Sunday, October 14, 2007

On how a Chinese environmental activist got tripped...

I always enjoy investigative journalist reporting. I would say it's one of the main things that online blogging or amateur news would not be able to match old media. (The new media is good at bite size headline grabbing blob of info that might tell you something has happened or is happening, but you don't find good enough details to tell you why.)

There is the piece from New York Times on how a self-proclaimed environmental activist in China who got pushed into a corner, and eventually got tripped over by the local government with claims that he's engaged in blackmail activities. He eventually was got a three-year sentence. He claimed that the police tortured him, but it did not look like he argued that he did not engage in the blackmail that got him arrested in the first place.

It's quite sad, really. It's not easy to be a lone voice, to swim against the tide, and to bring public attention (if not action) on pollution and environmental issues, particularly if the government is implicated as well. The philosophical question is, how long can a person, even with will of steel, to stand up against the whole establishment; and how long should that person suffer, as a result, before we the bystanders and onlookers should cast the vote and say he's a hypocrite afterall?

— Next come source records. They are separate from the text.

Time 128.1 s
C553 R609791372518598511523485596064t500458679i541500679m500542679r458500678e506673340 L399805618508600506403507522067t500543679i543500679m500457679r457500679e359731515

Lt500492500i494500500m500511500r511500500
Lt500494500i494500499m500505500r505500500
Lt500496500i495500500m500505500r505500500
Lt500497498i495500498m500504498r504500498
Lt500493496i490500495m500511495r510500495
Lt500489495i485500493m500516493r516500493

There is good reason why great men like Nelson Mandela would get Nobel Peace Prize for all his sacrifices for the cause, be beaten down again and again, can through in one piece, and even champion for a peaceful solution for a long hard problem.

It's way too easy for outsiders like me, to cast the first stone on this condemned Chinese man, even though he started out all these with a pure heart. I do hope there is something good that come out of it.